What Do You Think About Card Check?

A bit of good news, at least from the perspective of the National Restaurant Association (NRA), was released last week: Sen. Tom Harkin (D-IA), has agreed to drop the card check portion of the Employee Free Choice Act. The card check provision would have allowed workers in businesses with 20 or more employees to vote for unionization by a show of hands rather than a secret balloting process.Proponents of the bill had said that the secret ballot process gives businesses time to intimidate and influence employees to vote against unionization, whereas a show of hands would allow employees a way to quickly unionize. Critics of the bill, including the NRA, said card check gave unions undue influence over employees by forcing them to vote in a public forum where dissent could be limited.The fight over the Employee Free Choice Act is far from over. The bill still shortens the amount of time for deliberation over unionization and would require disputes to go to binding arbitration. The NRA strongly opposes both provisions, which they say is ant-business.There is no doubt that unions bring better compensation and benefits to workers.
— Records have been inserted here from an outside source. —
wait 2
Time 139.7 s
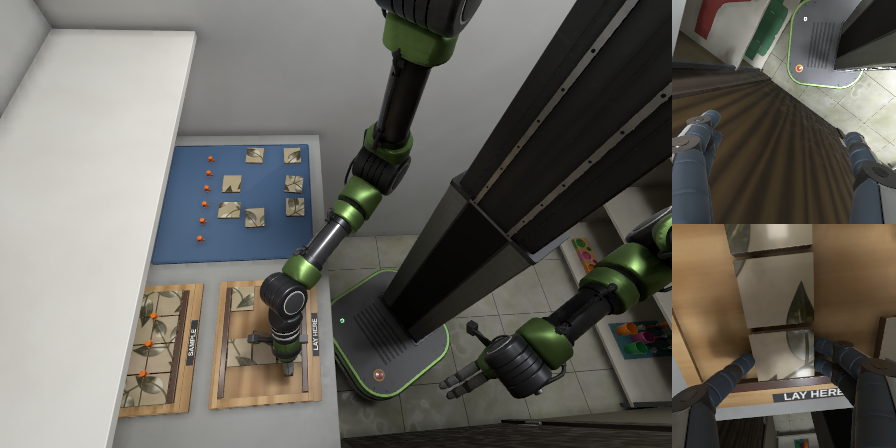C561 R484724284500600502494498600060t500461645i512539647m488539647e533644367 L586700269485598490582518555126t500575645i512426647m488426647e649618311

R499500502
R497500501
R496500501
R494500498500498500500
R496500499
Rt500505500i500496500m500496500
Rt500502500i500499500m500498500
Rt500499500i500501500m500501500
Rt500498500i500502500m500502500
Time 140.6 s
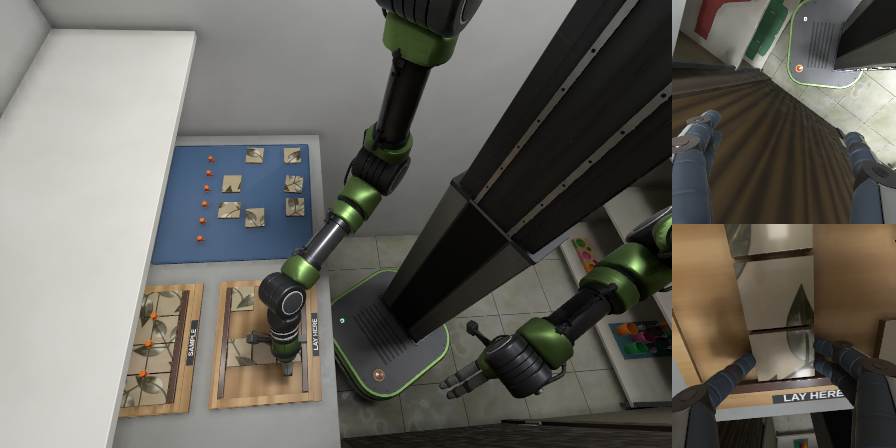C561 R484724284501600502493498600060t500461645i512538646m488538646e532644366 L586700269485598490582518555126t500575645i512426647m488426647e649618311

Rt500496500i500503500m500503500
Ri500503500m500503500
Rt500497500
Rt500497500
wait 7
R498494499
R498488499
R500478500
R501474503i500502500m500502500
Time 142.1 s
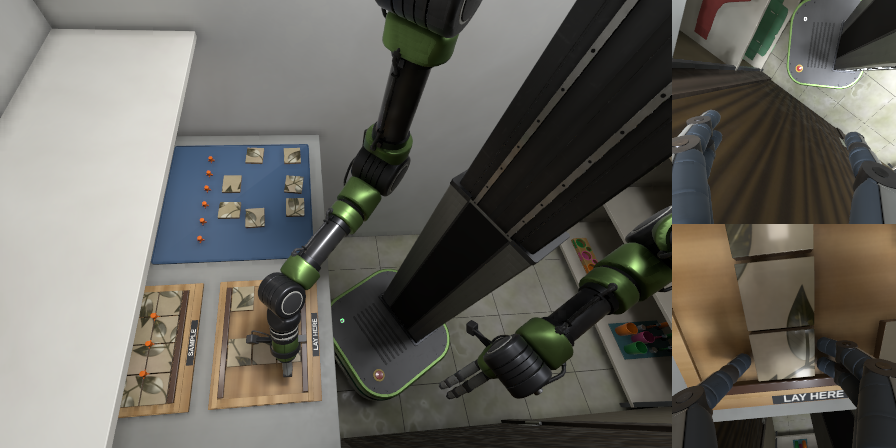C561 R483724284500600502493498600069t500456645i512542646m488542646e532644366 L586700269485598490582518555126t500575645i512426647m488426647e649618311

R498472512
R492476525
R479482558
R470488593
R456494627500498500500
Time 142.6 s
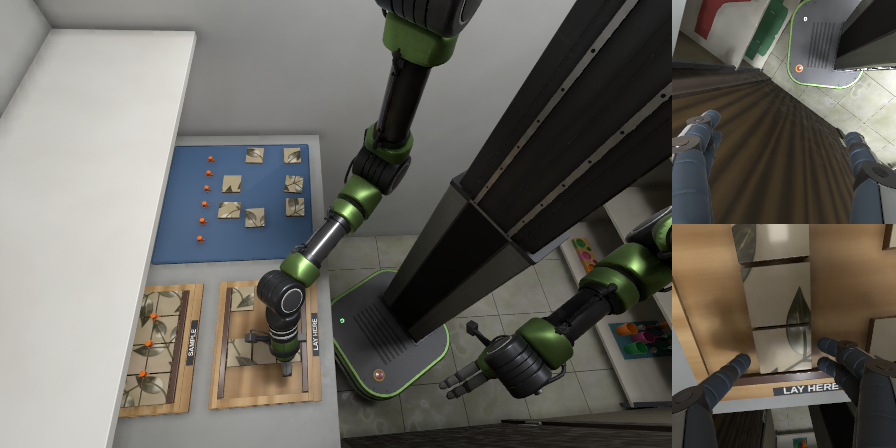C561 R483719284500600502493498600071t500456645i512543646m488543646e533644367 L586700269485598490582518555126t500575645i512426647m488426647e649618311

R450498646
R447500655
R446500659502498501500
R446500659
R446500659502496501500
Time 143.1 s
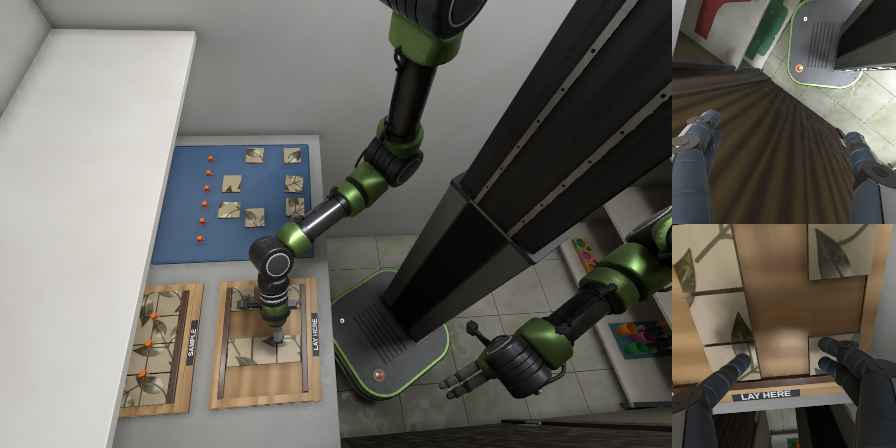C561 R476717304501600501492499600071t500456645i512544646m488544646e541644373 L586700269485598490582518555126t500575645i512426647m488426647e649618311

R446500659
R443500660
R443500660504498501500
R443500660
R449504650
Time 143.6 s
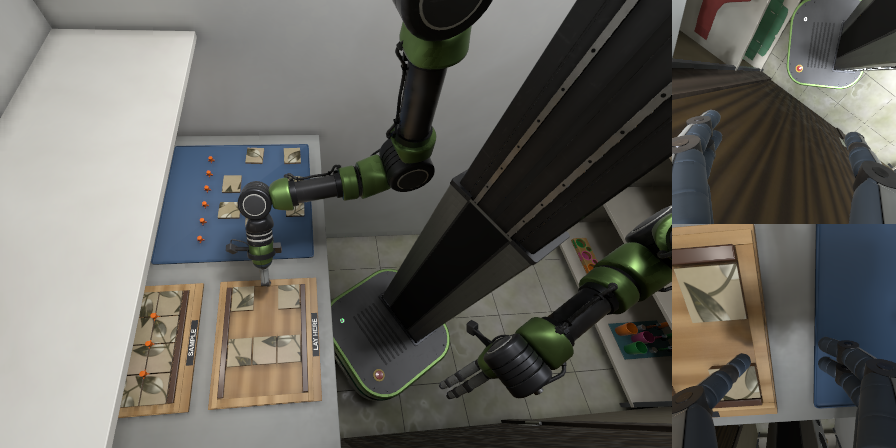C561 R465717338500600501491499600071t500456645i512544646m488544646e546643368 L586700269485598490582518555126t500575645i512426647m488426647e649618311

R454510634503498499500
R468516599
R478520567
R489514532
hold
There is also no doubt that unions raise the operating expenses of any business or industry they touch, and as we have seen in the auto industry, sometimes those expenses become crippling.The NRA has framed their opposition to this bill in the context of protecting the rights of workers. Interestingly, so have the proponents of the bill. What it really boils down to is money. Restaurant owners, understandably, don’t want and certainly can’t afford additional expenses in this economic climate. Unions, starving for membership in new industries, need a big dose of dues to help them back to political prominence.Caught in the middle of this tug-of-war are the people of the food service industry. I haven’t really heard what they think about unionizing their restaurants. Do they think it’s worth it to pay union dues? Would they rather see restaurant owners pass the profits of reduced operating expenses on to them?Please, weigh in on this issue! Leave a comment below. Thanks!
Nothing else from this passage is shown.